As expected, ABT treatment (1 μM) alone reduced TNF-α and IFN-γ production to a lesser degree compared with the astilbin (80 μg/ml)-induced downregulation. In addition, there were obviously synergistic effects in TNF-α and IFN-γ production similar to cotreatment with astilbin (80 μg/ml) and ABT (1, 2 μM). Similar to astilbin, ABT (1 μM) alone increased CCR9 and CD36 expression. More increased CCR9 expression was only observed when ABT (2 μM) and astilbin (80 μg/ml) were both used. ABT and astilbin had no synergistic effects on CD36 expression, even if the ABT dose was 2 μM (Figure 7D; Supplementary Figure S7C). Thus, it was inferred that astilbin could use other molecular mechanisms to downregulate TNF-α and IFN-γ production besides ROS production; however, it induced CCR9 and CD36 expression dependent on ROS production.

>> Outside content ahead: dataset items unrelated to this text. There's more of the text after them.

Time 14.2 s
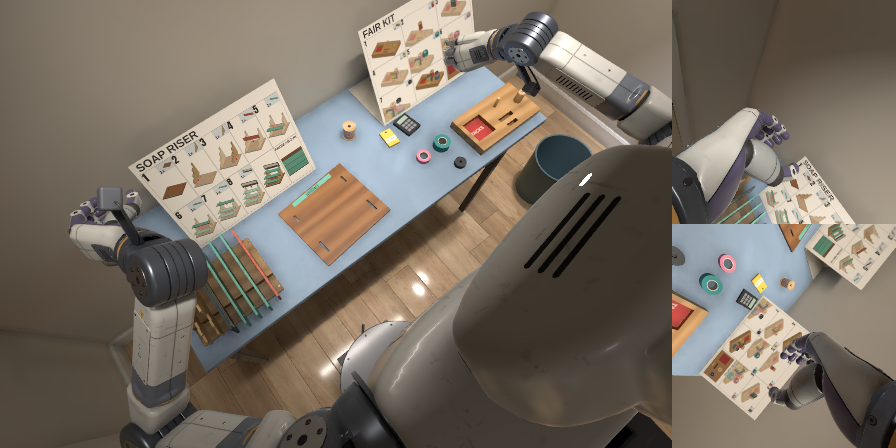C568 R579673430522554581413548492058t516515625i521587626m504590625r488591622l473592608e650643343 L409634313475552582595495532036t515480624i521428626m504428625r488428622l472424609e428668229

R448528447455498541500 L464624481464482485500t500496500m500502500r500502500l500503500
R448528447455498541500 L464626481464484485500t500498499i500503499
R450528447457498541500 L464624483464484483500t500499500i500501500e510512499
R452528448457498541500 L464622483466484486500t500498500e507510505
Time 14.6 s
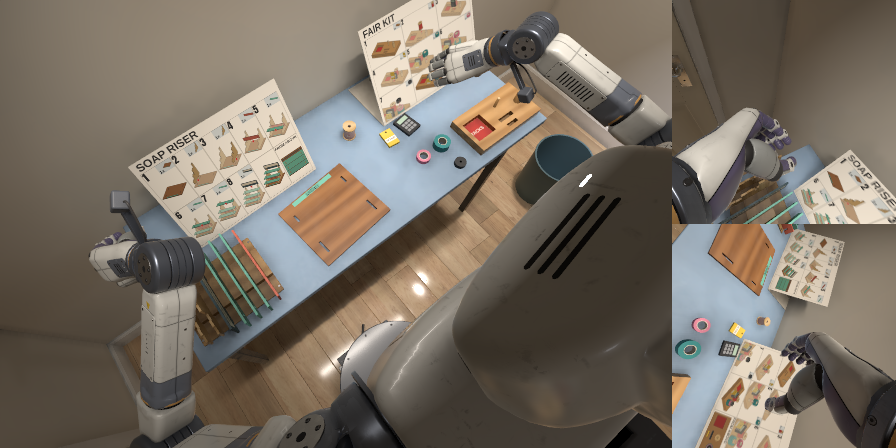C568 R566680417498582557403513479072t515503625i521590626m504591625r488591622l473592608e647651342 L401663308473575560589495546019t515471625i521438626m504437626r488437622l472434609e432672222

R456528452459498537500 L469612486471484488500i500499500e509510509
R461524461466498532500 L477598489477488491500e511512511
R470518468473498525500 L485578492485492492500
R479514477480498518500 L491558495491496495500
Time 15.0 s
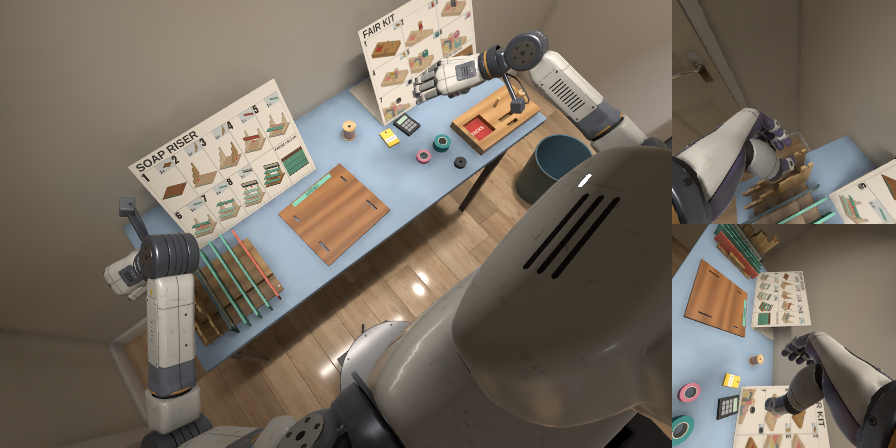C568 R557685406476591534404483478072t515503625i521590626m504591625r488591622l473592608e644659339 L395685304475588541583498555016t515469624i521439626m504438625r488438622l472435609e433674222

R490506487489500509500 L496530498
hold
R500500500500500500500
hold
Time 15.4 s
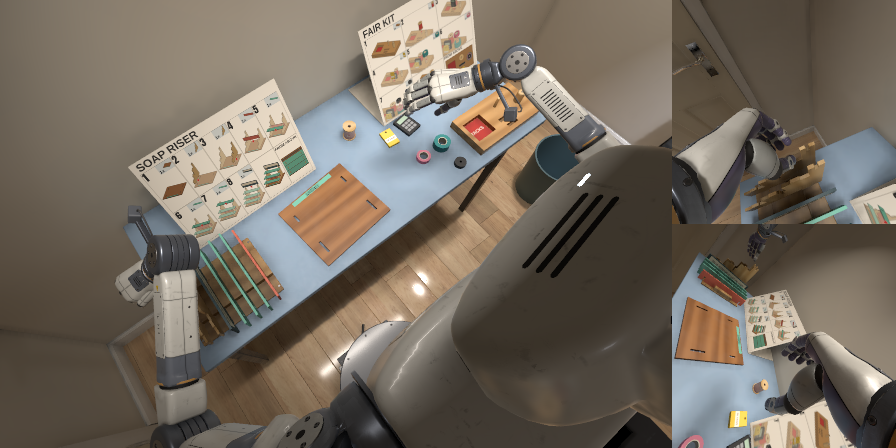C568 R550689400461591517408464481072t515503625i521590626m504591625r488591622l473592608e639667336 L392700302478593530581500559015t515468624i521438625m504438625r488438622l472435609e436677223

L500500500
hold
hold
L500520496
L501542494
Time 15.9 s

The molecular docking study was conducted using AutoDock Vina 4.2.6. Binding affinity and presence of hydrogen or hydrophobic bonds between astilbin and CYP1B1 or CYP19A1 were predicted. Astilbin had higher binding affinity with CYP1B1 (−6.4 kcal/mol) than CYP19A1 (−3.3 kcal/mol). Then, we used computer-assisted modeling to further investigate whether astilbin interacted with CYP1B1 directly (Figure 7E). Three hydrogen bonds were formed in the astilbin–CYP1B1 complex of Glu229 and Gln340 residues (Figure 7F). In addition, six hydrophobic contacts contributed to the binding, namely, Pro195, Val198, Arg222, Arg194, Val198, and Lys512 (Supplementary Table S3). These interactions helped CYP1B1 and astilbin form stable complexes. Recombinant CYP1B1 and CYP19A1 proteins were used to detect the interaction with astilbin by SPR assay. CYP1B1 stably docked astilbin with a dissociation rate (K_D) of 18.2 (μM) (Figure 7G), but CYP19A1 could not bind astilbin efficiently (data not shown). When CYP1B1 was specifically knocked down by shRNA, the increase of cROS in astilbin-treated CD4⁺T cells disappeared with no variations of mROS production (Figure 7H; Supplementary Figure S7D). The decreased CYP1B1 expression in shRNA-transfected CD4⁺ T cells was confirmed in Supplementary Figure S7E,F. Consequently, the decrease of TNF-α production in CD4⁺ T cells induced by astilbin was reversed after being transfected with CYP1B1 shRNA (Figure 7I; Supplementary Figure S7G). Taken together, we identified that astilbin directly binds CYP1B1 to promote ROS production for the decreased secretion of inflammatory cytokines in CD4⁺ T cells.